Telenovelas always reward good and punish evil. In the better ones, characters may be torn by conflict, as Matilde is. Good people may do bad things, for which they suffer. Bad people can be redeemed, after purgatory on earth. The legal system may be just a corrupt backdrop of life, jailing the innocent and the guilty, too, for good measure. But the Virgin of Guadalupe never errs. Justice must be done on this earth.

Alongside the search for love and justice is a search for lost identity. Deceived about their true origins, characters must ask, as Argentine communications professor Nora Mazziotti observes: Who are my parents? Where is my child? Who, finally, am I? In the end, not just marriage and fortune but self-discovery provide "just reparation" for the unimaginable suffering.

Clearly, the worldwide appeal of Novelas transcends their often vivid cultural heritage. A good Mexican novela, for instance, brightly paints that nation's cultural traditions on the screen. Colors are gaudy, facial expressions distorted as in popular art sold in street markets, says Mexico City television critic and journalist Alvaro Cueva. The acting no more ought to be classically correct than street art ought to follow the rules of perspective.

Yet Mexican culture, powerfully shaped by Aztecs, Mayans, and other indigenous peoples, does not seem crucial to the novelas' global success. Haresh Shah, the editor of TV Tip Serial in the Czech Republic, notes that some Argentine novelas are as popular as Mexican, though Argentina's thoroughly European culture could hardly be more different.

The warm display of Latin emotions from both nations is surely indispensable, says Shah: "The older generation of Czechs were never sure who might rat on them. Even 13 years after the fall of communism, they are not able to express their real feelings. Novelas give them an outlet to feel their emotions." But English-language soap operas have powerful emotions, too.

Novelas' special force lies in their traditional folkloric themes and, inseparable from those themes, "an almost religious possibility of justifying existence," as the Mexico City novela writer Cuauhtemoc Blanco says. Despite characters' unimaginable suffering and fate's obscure turns, novelas pose the hope that ethical conduct will be rewarded on earth.

Alvaro Cueva goes further. At the novela's core, he says in an interview, is "human passion that is like the passion of Christ. Characters fall and get up, fall and get up, and after falling many times, they achieve glory." Christ here is a woman, and hers is a most earthbound glory: love and fortune. Yet it must include a religious ceremony, as Cueva says, usually church marriage. Perhaps the protagonista has been raped or even willingly had sex before marriage (but only for love). No matter: She deserves to be dressed in white.

If Christianity is so embedded in novelas, why do they appeal to audiences in Indonesia or the Persian Gulf? Broadcasters there may cut the most blatant Christian images, and viewers accept what remains as a foreign setting, something they are no more forced to adopt than eating tacos. But the framework of an underlying moral order amid a chaotic world translates across languages, cultures, and religions. Two billion viewers harbor strikingly similar hopes. The "clash of civilizations" may not go nearly so deep as supposed.

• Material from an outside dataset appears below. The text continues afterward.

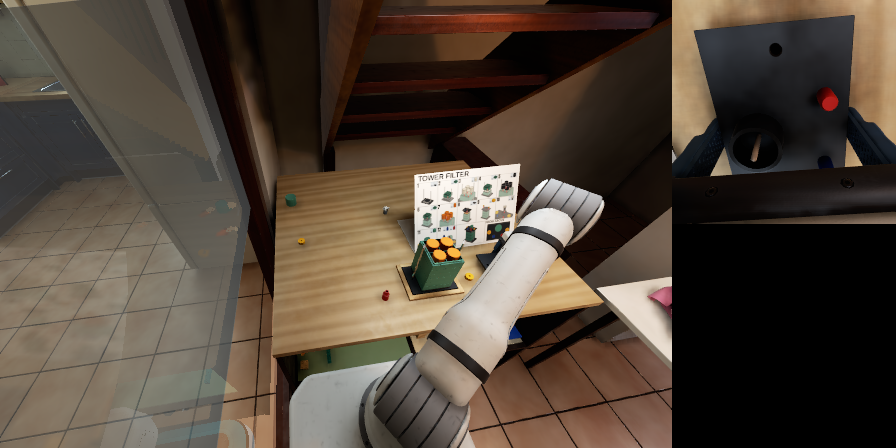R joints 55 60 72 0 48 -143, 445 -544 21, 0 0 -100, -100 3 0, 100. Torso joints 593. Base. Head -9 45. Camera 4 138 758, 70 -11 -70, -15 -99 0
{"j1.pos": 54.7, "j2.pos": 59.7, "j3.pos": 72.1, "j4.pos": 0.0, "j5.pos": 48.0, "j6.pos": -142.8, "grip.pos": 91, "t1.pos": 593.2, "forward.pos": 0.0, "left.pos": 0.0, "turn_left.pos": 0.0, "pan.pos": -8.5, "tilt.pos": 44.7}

Increasingly, novelas have been exploited as conduits for powerful social and political messages. In the not-so-distant days when the Mexican ruling party won rigged elections by landslides, it was exquisitely skilled at manipulating popular sentiment, not least through novelas. The Interior Ministry, which managed the political machine and secret police, used them to help keep people in line. It had a representative at every recording session, recalls distinguished novela and stage actress Angelica Aragon. Novelas could not discuss corruption or protests, she says: "Characters had their gloomier days, but in the end, happiness and well-being prevailed."

Novelas served more constructive purposes, too. Luis Echeverria, who rose from secretary of Interior to become president of Mexico in 1970, launched a didactic series under the producer Miguel Sabido to promote literacy, family planning in an overwhelmingly Catholic country, and even women's rights. Come With Me in 1974-75 is credited with persuading some 800,000 Mexicans to sign up for adult education. Daughter of Nobody faced the plight of street children.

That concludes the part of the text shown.